Without either party expressing the desire for more of a commitment, both sides end up saying nothing and being caught in the cycle.
10. It’s Every Man/Woman for Themselves
This situational partner isn’t devoid of compassion or caring, but likely this person won’t be the one to call when you need tampons at the last minute or have a flat tire. If you do call, you’ll find yourself repeatedly apologizing because you know this is a violation of the situation.
If they call you for help, you might feel inconvenienced, but a true partner would be more than happy to rescue their prince or princess.
11. It’s Extremely Boring or Extremely Exciting
Situationships can be humdrum, with the other partner being the “best of what’s left” when there’s nothing else to do. Since you aren’t wooing each other, you also aren’t getting that endorphin rush when two people connect subconsciously.
On the other end, it could be a completely physical relationship devoid of any personal connections. You might have nothing in common besides the fact that you like how they look, dress, or think.
The sex might be stellar, but the conversations are superficial. The dates might include mentally stimulating conversation, but you might not be attracted to them sexually.
How to Deal with a Situationship
For every person who is aghast at this article, another person thinks this is the best relationship concept yet. Your experiences, approach, and tolerance will add up to how you should handle this.
- Is this what you want? Don’t get stuck in a situation just because you fear you might lose the person. If this doesn’t serve you, don’t stick around. If this is convenient for you, ensure you aren’t doing emotional damage to the other person.
- Is this mentally and emotionally hurting you? Self-esteem can take a hit during a situationship. It can breed anxiety and depression while exacerbating past pain. You must be confident enough in yourself as a badass before entering this kind of relationship purgatory.
- Are you waiting for them to realize how wonderful you are? You can’t make someone ready for a relationship, and you should always believe someone who says they aren’t going to commit. You should also be consistently clear about your commitment avoidance if the other person pushes for more when you’re not ready.
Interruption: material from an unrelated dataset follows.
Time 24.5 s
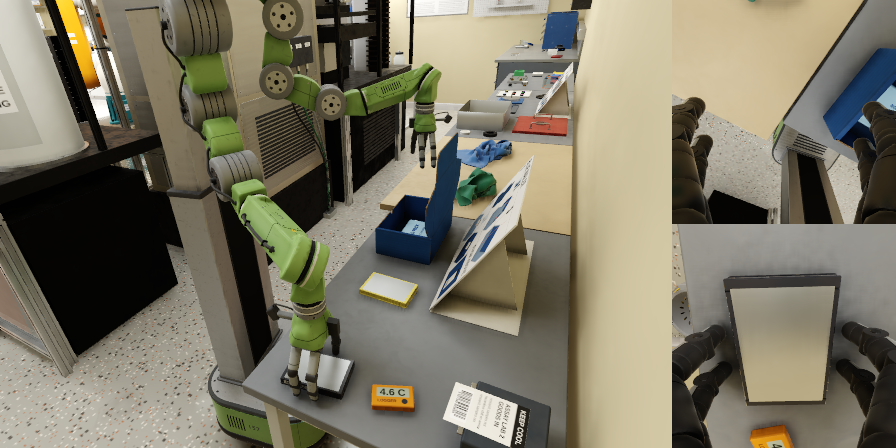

Even though a signature of this relationship is not going into deep conversations, you should still openly communicate about how the other feels in this realm.
Final Thoughts
A situationship isn’t for everyone, but it is a stop on the road to a relationship. The gray area of getting to know each other isn’t a bad thing. It’s better to take your time getting to ‘ know each other than plunge into something that could leave someone emotionally mortally wounded.
Be safe with your heart, body, and health before and during a situationship. Kenny Rogers once sang, “Know when to hold ’em. Know when to fold ’em,” and only you know when that time has come.